Two wires running parallel to each other are connected to a car battery through a double-pole, double-throw (DPDT) switch and a tap switch. When the DPDT switch is in one position, the currents in the wires flow in the same direction, so that when you close the tap switch, the wires attract each other. When you flip the DPDT switch, the currents in the wires flow in opposite directions, and when you press the tap switch, the wires repel each other.

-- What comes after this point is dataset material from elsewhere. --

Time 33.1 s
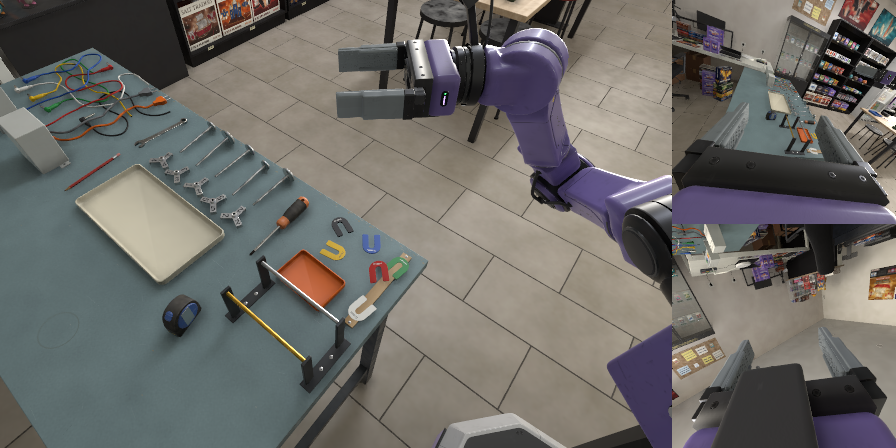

In 1820, Hans Christian Oersted – while performing a classroom demonstration! – discovered that a current in a wire produces a magnetic field around the wire. The relationship between this magnetic field and the current that produces it is given by Ampère’s law, which states ∮B · dl = μ0i, where dl is an element of a circular path around the wire, μ0 is the permeability constant, which equals 4π × 10-7 tesla·meter/ampere, and i is the current in the wire. By convention, current refers to the flow of positive charge, which is in the opposite direction to the flow of electrons. Evaluating the integral gives the magnitude of the magnetic field. ∮B · dl = (B)(2πr) = μ0i, or B = (μ0i/2πr). The right-hand rule (see demonstration 68.13 – Right-hand rule model) gives its direction. Place your right hand near the current-carrying wire, with the thumb pointing in the direction of the current. Now curl the fingers around the wire. Your fingertips point in the direction of the magnetic field (north).
In a way, this explains half of this demonstration. The other half is that a charge moving in a direction perpendicular to a magnetic field (or in a direction that has a component that is perpendicular to the magnetic field), experiences a sideways force. So, then, does a current flowing in a wire. This demonstration shows the effects of forces that act on a pair of parallel wires as a result of the current in each wire flowing through the magnetic field produced by the current in the other wire.
In this demonstration, when you press the tap switch, current flows simultaneously in two parallel wires mounted next to each other. Each wire thus sits in the magnetic field produced by the current in the other wire. With the wires sitting as shown in the photograph above, in the space between the wires, the magnetic field produced by the current in each wire points either toward the back of the table, or out from the front of the table, depending on the direction of the current. With the red lead and tap switch connected to the positive terminal of the car battery, the current in the right-hand wire always flows downward. (Switching the DPDT switch changes the direction of the current in the left-hand wire.) So the magnetic field produced by the current in the right-hand wire always points toward the back of the table.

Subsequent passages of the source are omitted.